Omni-Dish: Photorealistic and Faithful Image Generation and Editing for Arbitrary Chinese Dishes
Huijie Liu, Bingcan Wang, Jie Hu, Xiaoming Wei, Guoliang Kang
TL;DR
Omni-Dish tackles the challenge of generating photorealistic and faithful images for arbitrary Chinese dishes from text. It introduces a large-scale, curated 100M dish name–image dataset, a two-stage recaption strategy, and a coarse-to-fine training regime to learn fine-grained culinary details, complemented by a high-quality caption library for inference. Building on the generation model, the authors develop a dish editing framework via Concept-Enhanced P2P and a DiT-based editing model trained with multi-task data, enabling precise addition/removal of ingredients and other edits. Extensive experiments using automated metrics and human evaluations demonstrate state-of-the-art performance in both dish generation fidelity and editing effectiveness, highlighting Omni-Dish’s potential for culinary content creation, e-commerce, and domain-specific image manipulation.
Abstract
Dish images play a crucial role in the digital era, with the demand for culturally distinctive dish images continuously increasing due to the digitization of the food industry and e-commerce. In general cases, existing text-to-image generation models excel in producing high-quality images; however, they struggle to capture diverse characteristics and faithful details of specific domains, particularly Chinese dishes. To address this limitation, we propose Omni-Dish, the first text-to-image generation model specifically tailored for Chinese dishes. We develop a comprehensive dish curation pipeline, building the largest dish dataset to date.

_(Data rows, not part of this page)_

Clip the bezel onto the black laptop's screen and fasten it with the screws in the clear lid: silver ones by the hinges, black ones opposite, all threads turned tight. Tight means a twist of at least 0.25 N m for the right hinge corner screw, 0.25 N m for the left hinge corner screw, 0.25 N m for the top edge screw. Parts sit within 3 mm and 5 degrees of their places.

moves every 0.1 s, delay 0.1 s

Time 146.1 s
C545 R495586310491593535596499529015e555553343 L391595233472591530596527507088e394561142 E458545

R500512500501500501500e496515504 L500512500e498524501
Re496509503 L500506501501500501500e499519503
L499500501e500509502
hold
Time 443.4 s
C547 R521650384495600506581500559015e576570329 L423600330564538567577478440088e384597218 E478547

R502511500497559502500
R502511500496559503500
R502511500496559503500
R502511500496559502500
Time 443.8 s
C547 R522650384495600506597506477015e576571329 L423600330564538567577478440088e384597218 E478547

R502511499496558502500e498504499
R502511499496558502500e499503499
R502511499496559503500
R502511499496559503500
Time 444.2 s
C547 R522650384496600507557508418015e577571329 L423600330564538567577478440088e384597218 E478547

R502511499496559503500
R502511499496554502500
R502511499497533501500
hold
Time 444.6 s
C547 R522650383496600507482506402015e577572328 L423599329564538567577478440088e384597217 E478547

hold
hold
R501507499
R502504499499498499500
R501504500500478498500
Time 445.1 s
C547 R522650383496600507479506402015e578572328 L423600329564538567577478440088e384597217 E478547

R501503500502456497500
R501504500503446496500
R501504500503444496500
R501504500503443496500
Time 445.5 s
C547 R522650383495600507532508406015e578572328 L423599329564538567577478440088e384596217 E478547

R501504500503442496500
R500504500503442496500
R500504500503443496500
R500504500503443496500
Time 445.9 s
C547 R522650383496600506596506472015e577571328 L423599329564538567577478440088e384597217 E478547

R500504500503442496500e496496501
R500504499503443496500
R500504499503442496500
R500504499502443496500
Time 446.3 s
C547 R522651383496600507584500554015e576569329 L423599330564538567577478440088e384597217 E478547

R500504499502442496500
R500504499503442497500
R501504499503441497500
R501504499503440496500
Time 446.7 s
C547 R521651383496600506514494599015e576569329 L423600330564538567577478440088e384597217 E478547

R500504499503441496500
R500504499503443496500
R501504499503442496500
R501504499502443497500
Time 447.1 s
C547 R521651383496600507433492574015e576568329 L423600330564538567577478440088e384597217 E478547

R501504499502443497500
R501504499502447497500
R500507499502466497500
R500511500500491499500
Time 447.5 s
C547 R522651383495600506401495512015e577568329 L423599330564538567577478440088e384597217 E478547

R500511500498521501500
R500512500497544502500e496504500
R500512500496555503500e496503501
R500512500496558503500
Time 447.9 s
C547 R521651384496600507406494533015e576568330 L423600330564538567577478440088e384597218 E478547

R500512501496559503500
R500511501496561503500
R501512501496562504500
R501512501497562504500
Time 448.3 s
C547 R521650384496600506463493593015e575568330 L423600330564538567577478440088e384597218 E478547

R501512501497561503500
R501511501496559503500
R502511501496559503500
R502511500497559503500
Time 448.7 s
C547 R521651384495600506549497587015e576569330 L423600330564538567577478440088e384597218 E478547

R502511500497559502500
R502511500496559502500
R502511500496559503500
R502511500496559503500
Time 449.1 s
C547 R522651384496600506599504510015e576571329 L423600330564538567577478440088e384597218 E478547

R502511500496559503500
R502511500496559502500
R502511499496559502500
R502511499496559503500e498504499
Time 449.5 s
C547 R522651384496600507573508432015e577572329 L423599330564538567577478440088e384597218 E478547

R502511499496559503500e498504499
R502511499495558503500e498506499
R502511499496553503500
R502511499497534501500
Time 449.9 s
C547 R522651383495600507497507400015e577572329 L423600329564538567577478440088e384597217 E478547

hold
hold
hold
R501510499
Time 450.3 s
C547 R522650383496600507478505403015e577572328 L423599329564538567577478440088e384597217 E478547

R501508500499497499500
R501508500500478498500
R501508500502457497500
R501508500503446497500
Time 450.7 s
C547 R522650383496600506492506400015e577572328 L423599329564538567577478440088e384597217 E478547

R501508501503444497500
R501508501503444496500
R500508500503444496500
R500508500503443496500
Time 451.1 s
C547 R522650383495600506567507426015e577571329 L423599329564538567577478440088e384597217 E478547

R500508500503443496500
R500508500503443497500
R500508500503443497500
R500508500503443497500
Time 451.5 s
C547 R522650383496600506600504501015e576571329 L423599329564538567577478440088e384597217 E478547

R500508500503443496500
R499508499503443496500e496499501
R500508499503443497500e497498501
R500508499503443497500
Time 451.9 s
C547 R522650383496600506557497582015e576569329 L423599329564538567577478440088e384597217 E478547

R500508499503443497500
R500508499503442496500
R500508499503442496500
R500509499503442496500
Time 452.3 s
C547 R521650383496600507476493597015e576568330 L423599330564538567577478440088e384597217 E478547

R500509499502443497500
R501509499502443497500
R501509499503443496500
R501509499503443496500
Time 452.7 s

Additionally, we introduce a recaption strategy and employ a coarse-to-fine training scheme to help the model better learn fine-grained culinary nuances. During inference, we enhance the user's textual input using a pre-constructed high-quality caption library and a large language model, enabling more photorealistic and faithful image generation. Furthermore, to extend our model's capability for dish editing tasks, we propose Concept-Enhanced P2P. Based on this approach, we build a dish editing dataset and train a specialized editing model. Extensive experiments demonstrate the superiority of our methods.